Les révisions Omnibus de l’UE ont repoussé la conformité CSDDD à 2029 et resserré le périmètre aux entreprises de plus de 5 000 salariés et 1,5Md€ de CA (EcoVadis, 2026). Mais les grands donneurs d’ordres cascadent déjà leurs exigences de due diligence vers leurs fournisseurs. Si vous fournissez une entreprise du CAC 40, on vous demandera des données ESG que la directive s’applique directement à vous ou non.

Que faire cette semaine ?
Si vous êtes CPO ou directeur achats et que vous vous demandez par où commencer, voici trois actions qui prennent des jours, pas des mois :
- Cartographiez votre risque de concentration. Prenez vos 20 premiers fournisseurs par volume d’achats : combien de sources alternatives existent ? Quel délai pour basculer ? Quel impact CA d’une rupture de 30 jours ? Si vous ne pouvez pas répondre en moins d’une heure, vous avez un problème de visibilité.
- Calculez votre coût de fragilité. Additionnez les coûts de rupture de l’année dernière : prime de sourcing d’urgence + fret express + arrêts de production + pénalités clients + heures internes de gestion de crise.

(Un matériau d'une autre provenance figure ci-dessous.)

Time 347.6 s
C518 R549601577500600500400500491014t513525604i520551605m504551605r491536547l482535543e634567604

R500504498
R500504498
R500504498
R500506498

Ce total est votre « coût de non-investissement dans la résilience ». Présentez-le à votre CFO.
- Lancez un pilote ESG. Choisissez votre catégorie la plus critique. Évaluez les 5 premiers fournisseurs sur des critères ESG basiques. Vous apprendrez plus sur votre supply chain en cet exercice qu’en un an de QBR.
Le meilleur moment pour investir dans la résilience supply chain, c’était 2022.
Le deuxième meilleur moment, c’est aujourd’hui.